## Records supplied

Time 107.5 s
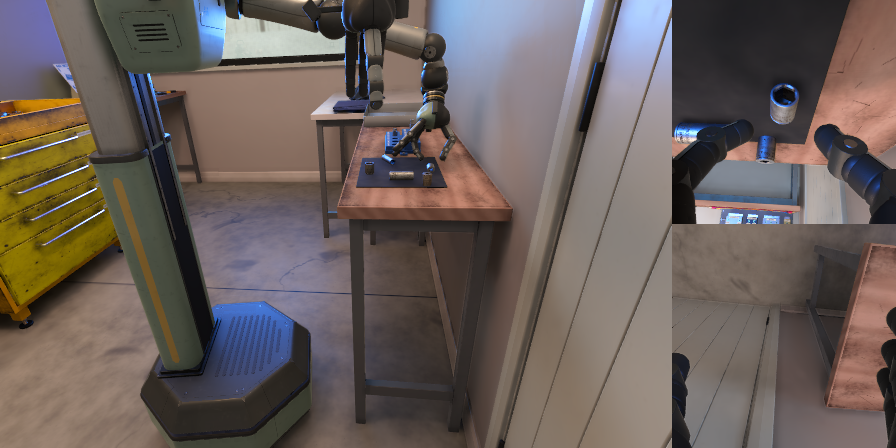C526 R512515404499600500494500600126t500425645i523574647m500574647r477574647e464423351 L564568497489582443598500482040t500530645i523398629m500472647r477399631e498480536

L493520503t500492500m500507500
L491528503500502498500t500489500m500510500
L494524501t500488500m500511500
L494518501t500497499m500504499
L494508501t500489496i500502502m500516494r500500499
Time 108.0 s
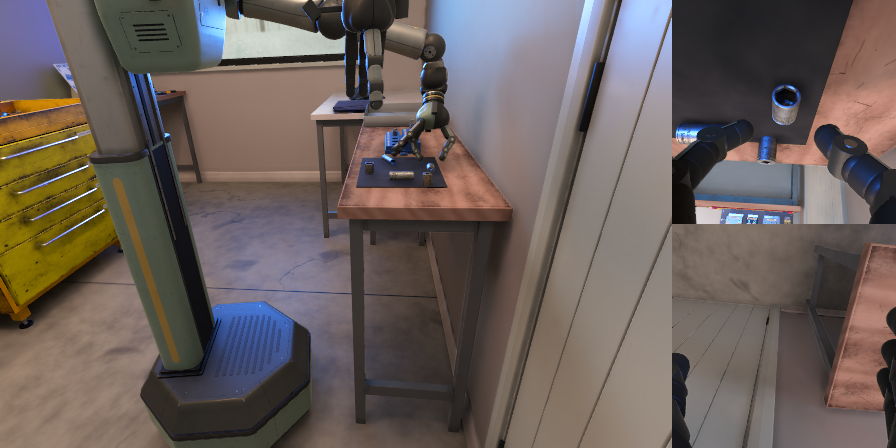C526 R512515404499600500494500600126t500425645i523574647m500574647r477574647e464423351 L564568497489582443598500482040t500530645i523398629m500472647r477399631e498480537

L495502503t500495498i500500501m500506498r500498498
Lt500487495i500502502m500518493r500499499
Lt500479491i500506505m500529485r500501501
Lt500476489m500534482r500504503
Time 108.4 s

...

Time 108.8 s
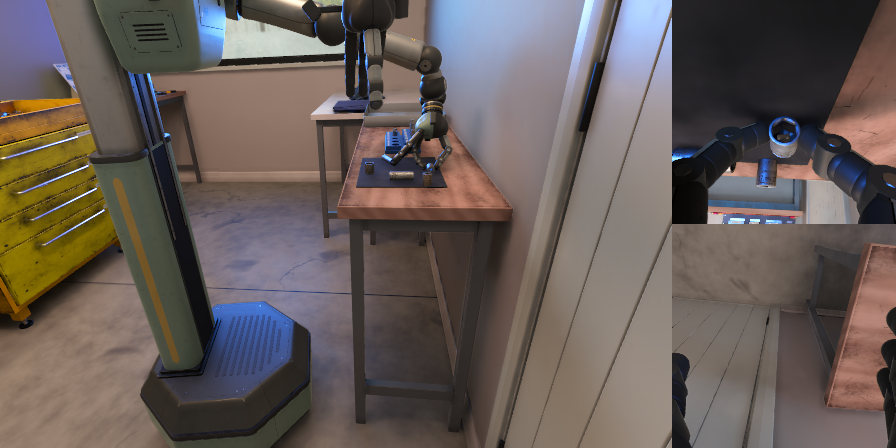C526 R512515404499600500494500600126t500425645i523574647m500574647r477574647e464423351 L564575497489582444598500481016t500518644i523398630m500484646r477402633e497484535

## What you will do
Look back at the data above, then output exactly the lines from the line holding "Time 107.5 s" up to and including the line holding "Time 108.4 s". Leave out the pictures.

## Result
Time 107.5 s
C526 R512515404499600500494500600126t500425645i523574647m500574647r477574647e464423351 L564568497489582443598500482040t500530645i523398629m500472647r477399631e498480536

L493520503t500492500m500507500
L491528503500502498500t500489500m500510500
L494524501t500488500m500511500
L494518501t500497499m500504499
L494508501t500489496i500502502m500516494r500500499
Time 108.0 s
C526 R512515404499600500494500600126t500425645i523574647m500574647r477574647e464423351 L564568497489582443598500482040t500530645i523398629m500472647r477399631e498480537

L495502503t500495498i500500501m500506498r500498498
Lt500487495i500502502m500518493r500499499
Lt500479491i500506505m500529485r500501501
Lt500476489m500534482r500504503
Time 108.4 s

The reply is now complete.